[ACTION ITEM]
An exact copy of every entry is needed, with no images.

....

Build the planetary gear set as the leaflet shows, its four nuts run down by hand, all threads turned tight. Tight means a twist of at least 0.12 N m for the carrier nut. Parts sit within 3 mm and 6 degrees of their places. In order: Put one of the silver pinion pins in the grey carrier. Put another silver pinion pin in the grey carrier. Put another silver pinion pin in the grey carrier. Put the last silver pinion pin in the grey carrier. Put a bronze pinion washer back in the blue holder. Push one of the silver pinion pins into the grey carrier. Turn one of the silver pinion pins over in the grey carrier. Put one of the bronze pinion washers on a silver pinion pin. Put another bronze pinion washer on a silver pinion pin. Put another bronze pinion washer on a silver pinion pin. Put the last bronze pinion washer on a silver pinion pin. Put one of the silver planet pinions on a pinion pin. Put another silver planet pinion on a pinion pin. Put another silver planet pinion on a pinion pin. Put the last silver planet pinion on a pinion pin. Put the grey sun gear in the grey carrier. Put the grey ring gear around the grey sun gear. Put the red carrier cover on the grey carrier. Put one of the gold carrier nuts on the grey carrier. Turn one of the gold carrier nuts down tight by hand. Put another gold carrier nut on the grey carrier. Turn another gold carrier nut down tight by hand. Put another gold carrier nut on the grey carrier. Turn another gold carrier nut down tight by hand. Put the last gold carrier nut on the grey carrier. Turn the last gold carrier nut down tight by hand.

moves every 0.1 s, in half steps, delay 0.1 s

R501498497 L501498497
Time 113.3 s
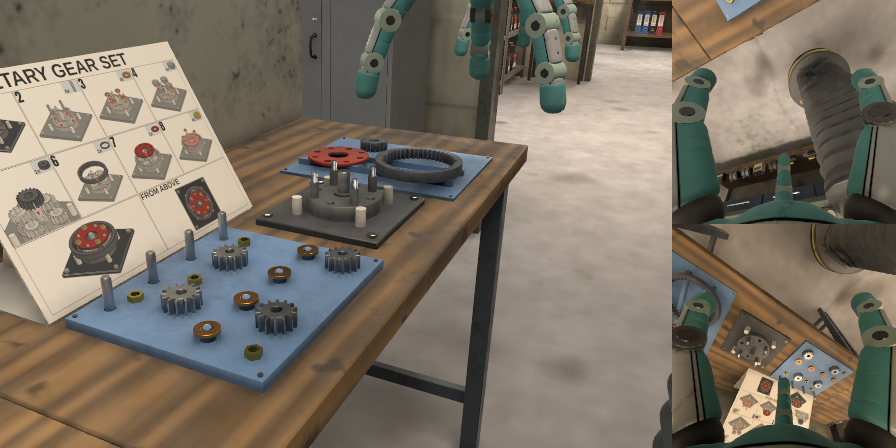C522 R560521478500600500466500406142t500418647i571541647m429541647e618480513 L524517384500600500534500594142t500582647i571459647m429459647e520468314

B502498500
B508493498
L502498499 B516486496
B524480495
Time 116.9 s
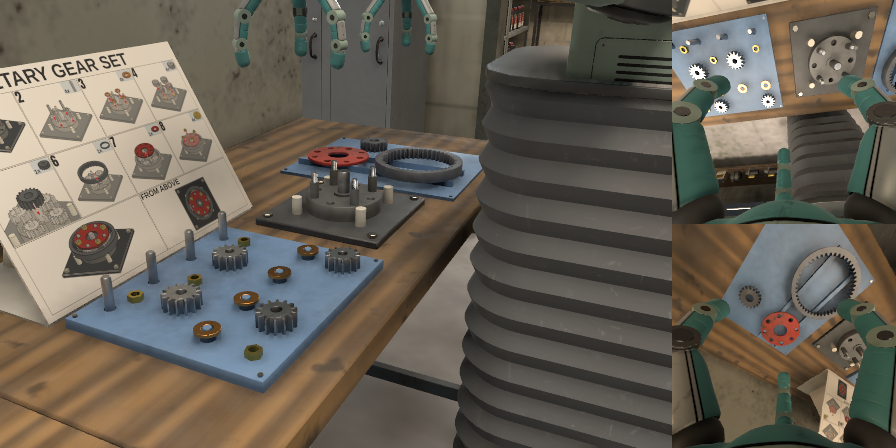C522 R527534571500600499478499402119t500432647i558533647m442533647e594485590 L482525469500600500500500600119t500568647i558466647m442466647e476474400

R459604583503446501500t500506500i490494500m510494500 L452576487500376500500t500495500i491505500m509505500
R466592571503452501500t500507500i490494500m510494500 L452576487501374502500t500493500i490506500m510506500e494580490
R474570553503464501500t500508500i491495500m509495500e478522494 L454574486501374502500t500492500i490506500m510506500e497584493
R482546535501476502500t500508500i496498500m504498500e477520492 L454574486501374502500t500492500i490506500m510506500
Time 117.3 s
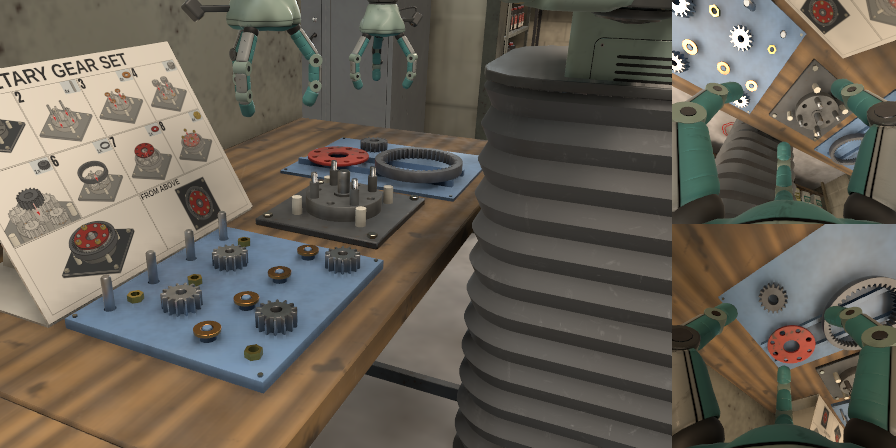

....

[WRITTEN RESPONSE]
Build the planetary gear set as the leaflet shows, its four nuts run down by hand, all threads turned tight. Tight means a twist of at least 0.12 N m for the carrier nut. Parts sit within 3 mm and 6 degrees of their places. In order: Put one of the silver pinion pins in the grey carrier. Put another silver pinion pin in the grey carrier. Put another silver pinion pin in the grey carrier. Put the last silver pinion pin in the grey carrier. Put a bronze pinion washer back in the blue holder. Push one of the silver pinion pins into the grey carrier. Turn one of the silver pinion pins over in the grey carrier. Put one of the bronze pinion washers on a silver pinion pin. Put another bronze pinion washer on a silver pinion pin. Put another bronze pinion washer on a silver pinion pin. Put the last bronze pinion washer on a silver pinion pin. Put one of the silver planet pinions on a pinion pin. Put another silver planet pinion on a pinion pin. Put another silver planet pinion on a pinion pin. Put the last silver planet pinion on a pinion pin. Put the grey sun gear in the grey carrier. Put the grey ring gear around the grey sun gear. Put the red carrier cover on the grey carrier. Put one of the gold carrier nuts on the grey carrier. Turn one of the gold carrier nuts down tight by hand. Put another gold carrier nut on the grey carrier. Turn another gold carrier nut down tight by hand. Put another gold carrier nut on the grey carrier. Turn another gold carrier nut down tight by hand. Put the last gold carrier nut on the grey carrier. Turn the last gold carrier nut down tight by hand.

moves every 0.1 s, in half steps, delay 0.1 s

R501498497 L501498497
Time 113.3 s
C522 R560521478500600500466500406142t500418647i571541647m429541647e618480513 L524517384500600500534500594142t500582647i571459647m429459647e520468314

B502498500
B508493498
L502498499 B516486496
B524480495
Time 116.9 s
C522 R527534571500600499478499402119t500432647i558533647m442533647e594485590 L482525469500600500500500600119t500568647i558466647m442466647e476474400

R459604583503446501500t500506500i490494500m510494500 L452576487500376500500t500495500i491505500m509505500
R466592571503452501500t500507500i490494500m510494500 L452576487501374502500t500493500i490506500m510506500e494580490
R474570553503464501500t500508500i491495500m509495500e478522494 L454574486501374502500t500492500i490506500m510506500e497584493
R482546535501476502500t500508500i496498500m504498500e477520492 L454574486501374502500t500492500i490506500m510506500
Time 117.3 s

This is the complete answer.